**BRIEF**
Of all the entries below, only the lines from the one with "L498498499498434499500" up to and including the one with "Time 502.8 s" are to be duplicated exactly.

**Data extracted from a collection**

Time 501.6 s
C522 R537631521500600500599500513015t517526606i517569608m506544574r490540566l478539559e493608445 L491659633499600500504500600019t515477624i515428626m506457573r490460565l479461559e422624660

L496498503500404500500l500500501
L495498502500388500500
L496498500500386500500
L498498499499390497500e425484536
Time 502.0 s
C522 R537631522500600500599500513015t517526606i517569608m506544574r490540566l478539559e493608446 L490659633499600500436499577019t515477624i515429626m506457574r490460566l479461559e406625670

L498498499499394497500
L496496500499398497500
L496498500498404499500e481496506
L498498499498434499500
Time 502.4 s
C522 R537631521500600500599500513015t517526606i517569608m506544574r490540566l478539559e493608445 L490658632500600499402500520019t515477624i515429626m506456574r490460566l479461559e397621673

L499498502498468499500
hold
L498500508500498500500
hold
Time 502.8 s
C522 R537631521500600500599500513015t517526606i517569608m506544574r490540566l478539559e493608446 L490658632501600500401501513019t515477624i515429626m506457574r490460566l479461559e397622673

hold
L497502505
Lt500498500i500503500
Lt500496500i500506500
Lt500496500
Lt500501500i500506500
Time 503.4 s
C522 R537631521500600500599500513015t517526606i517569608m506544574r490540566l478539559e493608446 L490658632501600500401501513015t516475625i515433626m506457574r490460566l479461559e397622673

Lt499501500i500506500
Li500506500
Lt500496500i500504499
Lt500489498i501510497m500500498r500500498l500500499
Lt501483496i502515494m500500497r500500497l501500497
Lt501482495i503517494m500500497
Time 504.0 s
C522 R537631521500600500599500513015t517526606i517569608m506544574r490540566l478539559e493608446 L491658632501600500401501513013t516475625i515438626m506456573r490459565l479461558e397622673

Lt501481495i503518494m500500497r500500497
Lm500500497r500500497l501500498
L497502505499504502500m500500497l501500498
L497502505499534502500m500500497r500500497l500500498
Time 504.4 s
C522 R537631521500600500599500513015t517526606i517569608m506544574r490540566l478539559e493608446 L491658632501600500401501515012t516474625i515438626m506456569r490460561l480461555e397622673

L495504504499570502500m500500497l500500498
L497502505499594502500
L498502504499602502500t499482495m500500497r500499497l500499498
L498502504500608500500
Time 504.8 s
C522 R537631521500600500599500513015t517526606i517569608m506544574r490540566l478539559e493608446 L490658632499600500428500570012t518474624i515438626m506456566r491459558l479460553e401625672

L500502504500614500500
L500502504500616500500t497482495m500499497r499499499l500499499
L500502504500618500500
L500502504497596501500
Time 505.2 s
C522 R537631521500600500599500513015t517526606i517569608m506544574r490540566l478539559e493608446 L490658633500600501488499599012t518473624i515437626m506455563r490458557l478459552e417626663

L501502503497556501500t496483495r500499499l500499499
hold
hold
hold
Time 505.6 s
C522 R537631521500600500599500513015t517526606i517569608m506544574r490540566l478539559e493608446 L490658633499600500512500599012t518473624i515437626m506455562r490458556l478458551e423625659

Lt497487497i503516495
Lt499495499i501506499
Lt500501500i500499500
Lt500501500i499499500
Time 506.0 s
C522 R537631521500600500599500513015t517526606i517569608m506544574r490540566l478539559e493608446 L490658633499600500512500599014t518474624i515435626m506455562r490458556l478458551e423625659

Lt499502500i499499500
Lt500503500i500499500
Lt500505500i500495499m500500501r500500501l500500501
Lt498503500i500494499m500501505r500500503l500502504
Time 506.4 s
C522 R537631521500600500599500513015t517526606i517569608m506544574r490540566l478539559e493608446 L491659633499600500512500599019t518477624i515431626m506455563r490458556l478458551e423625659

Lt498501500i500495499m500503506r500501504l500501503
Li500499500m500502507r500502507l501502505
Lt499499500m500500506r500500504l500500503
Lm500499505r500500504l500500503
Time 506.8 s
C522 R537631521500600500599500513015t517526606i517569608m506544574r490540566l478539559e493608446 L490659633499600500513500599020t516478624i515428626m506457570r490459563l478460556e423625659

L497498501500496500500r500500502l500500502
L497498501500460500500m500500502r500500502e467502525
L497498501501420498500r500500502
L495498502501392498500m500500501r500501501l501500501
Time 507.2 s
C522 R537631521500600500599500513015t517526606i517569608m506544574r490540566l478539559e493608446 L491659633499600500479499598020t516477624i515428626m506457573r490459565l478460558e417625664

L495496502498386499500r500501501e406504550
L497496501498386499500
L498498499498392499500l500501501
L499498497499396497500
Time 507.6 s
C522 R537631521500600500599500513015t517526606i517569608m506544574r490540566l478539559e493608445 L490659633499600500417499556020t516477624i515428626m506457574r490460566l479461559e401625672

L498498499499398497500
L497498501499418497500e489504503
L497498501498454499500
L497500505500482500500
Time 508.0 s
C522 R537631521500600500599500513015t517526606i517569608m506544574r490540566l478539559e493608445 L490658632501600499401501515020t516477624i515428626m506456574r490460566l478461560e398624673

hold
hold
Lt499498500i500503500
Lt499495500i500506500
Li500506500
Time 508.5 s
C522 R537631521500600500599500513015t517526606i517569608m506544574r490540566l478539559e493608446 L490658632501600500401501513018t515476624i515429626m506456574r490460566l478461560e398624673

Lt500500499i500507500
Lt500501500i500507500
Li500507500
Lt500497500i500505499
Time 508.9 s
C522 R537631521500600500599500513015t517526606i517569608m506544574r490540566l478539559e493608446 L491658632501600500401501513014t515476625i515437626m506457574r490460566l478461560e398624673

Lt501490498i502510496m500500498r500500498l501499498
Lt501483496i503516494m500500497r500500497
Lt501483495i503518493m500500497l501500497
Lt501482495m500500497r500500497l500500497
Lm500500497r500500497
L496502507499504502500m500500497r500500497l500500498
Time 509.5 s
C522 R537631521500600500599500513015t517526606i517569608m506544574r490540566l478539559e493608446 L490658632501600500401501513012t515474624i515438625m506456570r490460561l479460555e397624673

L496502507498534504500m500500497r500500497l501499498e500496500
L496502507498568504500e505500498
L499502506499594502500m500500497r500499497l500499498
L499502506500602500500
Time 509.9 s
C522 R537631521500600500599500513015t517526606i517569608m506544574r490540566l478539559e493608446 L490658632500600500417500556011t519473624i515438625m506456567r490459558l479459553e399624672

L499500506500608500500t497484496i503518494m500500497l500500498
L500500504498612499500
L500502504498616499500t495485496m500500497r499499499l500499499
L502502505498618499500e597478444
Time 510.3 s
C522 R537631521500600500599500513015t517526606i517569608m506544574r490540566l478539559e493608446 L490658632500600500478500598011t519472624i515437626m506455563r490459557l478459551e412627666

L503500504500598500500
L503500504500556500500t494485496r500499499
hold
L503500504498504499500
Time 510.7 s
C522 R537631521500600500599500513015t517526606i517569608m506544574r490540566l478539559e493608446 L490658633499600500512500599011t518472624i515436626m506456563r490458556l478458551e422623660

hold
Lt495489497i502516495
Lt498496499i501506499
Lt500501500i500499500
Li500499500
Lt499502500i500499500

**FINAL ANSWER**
L498498499498434499500
Time 502.4 s
C522 R537631521500600500599500513015t517526606i517569608m506544574r490540566l478539559e493608445 L490658632500600499402500520019t515477624i515429626m506456574r490460566l479461559e397621673

L499498502498468499500
hold
L498500508500498500500
hold
Time 502.8 s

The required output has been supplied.